Notes
The Bible’s internal chronology is not always clear, but can be determined with a reasonable degree of certainty. However, this does come with five major caveats.
First, the ages of some of the patriarchs differs in alternate text traditions (e.g. the Masoretic and Samaritan versions say Adam was 130 when his son Seth was born, while the LXX says 230). A likely vorlage can be reconstructed by comparing where these differences occur, and recognizing the method each tradition used when making their changes. However, reconstructing this vorlage results in the absurdity of Methushelah and Lamech both surviving the flood (a hint that the flood narrative is probably one of the last parts added to this section of Genesis).
Second, the inclusion of approximate dates for ancient kingdoms does not follow the Bible’s chronology, but external evidence. This results in a similar contradiction as above, that the Egyptian kingdom existed before the flood.

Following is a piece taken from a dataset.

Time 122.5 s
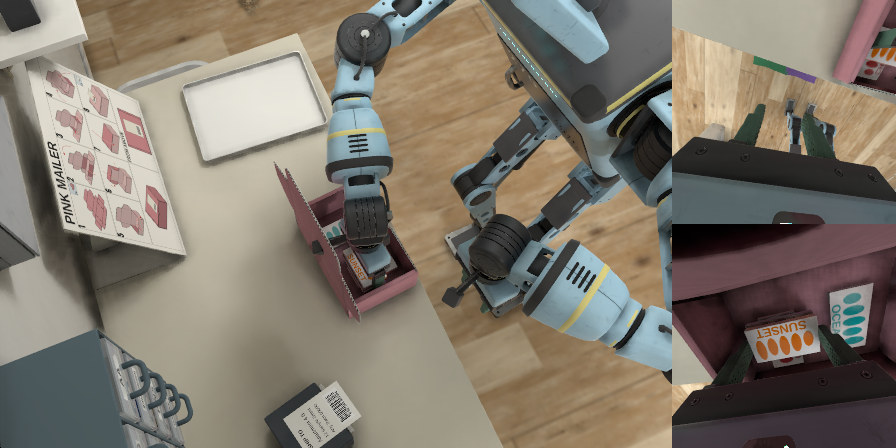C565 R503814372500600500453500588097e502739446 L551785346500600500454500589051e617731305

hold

Third, the declaration in Genesis that Abraham’s descendants will be enslaved for four centuries is irreconcilable with the lifespans given for the patriarchs. There are only two generations between Levi and Moses (the enslavement happened in the first generation after Levi), and even if we strain and allow each man to wait until his final year of life to father his son, the amount of time that passes still comes up short by several decades. Scribes recognized this problem and tried to fix it by modifying the declaration of the four hundred year enslavement so that it included the years of Abraham, Isaac, and Jacob living in Canaan. (The modifications they made differ in the alternate text traditions.) The timeline below does not follow this, despite the genealogical incoherence.

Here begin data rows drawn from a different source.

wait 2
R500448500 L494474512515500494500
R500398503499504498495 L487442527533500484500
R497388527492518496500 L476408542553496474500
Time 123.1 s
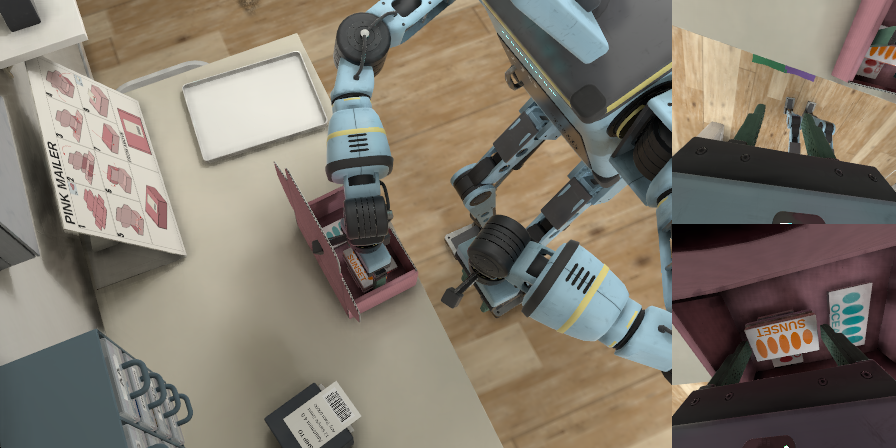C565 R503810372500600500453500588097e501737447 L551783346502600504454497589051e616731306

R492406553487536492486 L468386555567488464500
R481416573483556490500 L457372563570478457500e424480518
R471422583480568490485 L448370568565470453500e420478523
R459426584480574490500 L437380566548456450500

Fourth, Solomon is stated to have begun building the temple in his fourth year as king, which was four hundred eighty years after the exodus took place (1 Kings 6.1). When he is supposed to have ruled can be dated with good accuracy, but the result is this means the Hebrews escaped their enslavement about a century and a half before the city of Pi-Rameses was constructed, which the Hebrews supposedly built while they were enslaved (Exo 1.11). This is another irreconcilable contradiction, with one biblical tradition placing the exodus in the mid fifteenth century, and another in the late thirteenth century.
Fifth, the rules of the kings of Judah and Israel is fairly easy to reconstruct, with a few exceptions where educated guessed had to be made. Some historical events and foreign rulers mentioned in biblical and parabiblical sources have been dated, and act as anchor points. In the time when both the Israelite and Judean kingdoms existed, the beginning of one kingdom’s regency was dated to a certain year of the other kingdom’s regent (e.g. Jehoram became king of Israel in the eighteenth year of Jehoshaphat king of Judah). This detail shows that Judah, and sometimes Israel, practiced co-regencies, in which the king’s successor (typically his son) would begin his rule while his father was still alive. The overlap is several years in some cases. Another small difficulty is how each kingdom calculated the ‘first’ year of a king, either counting the entire year when he began his rule even if it happened very late on the calendar, or waiting to count the following year as their first.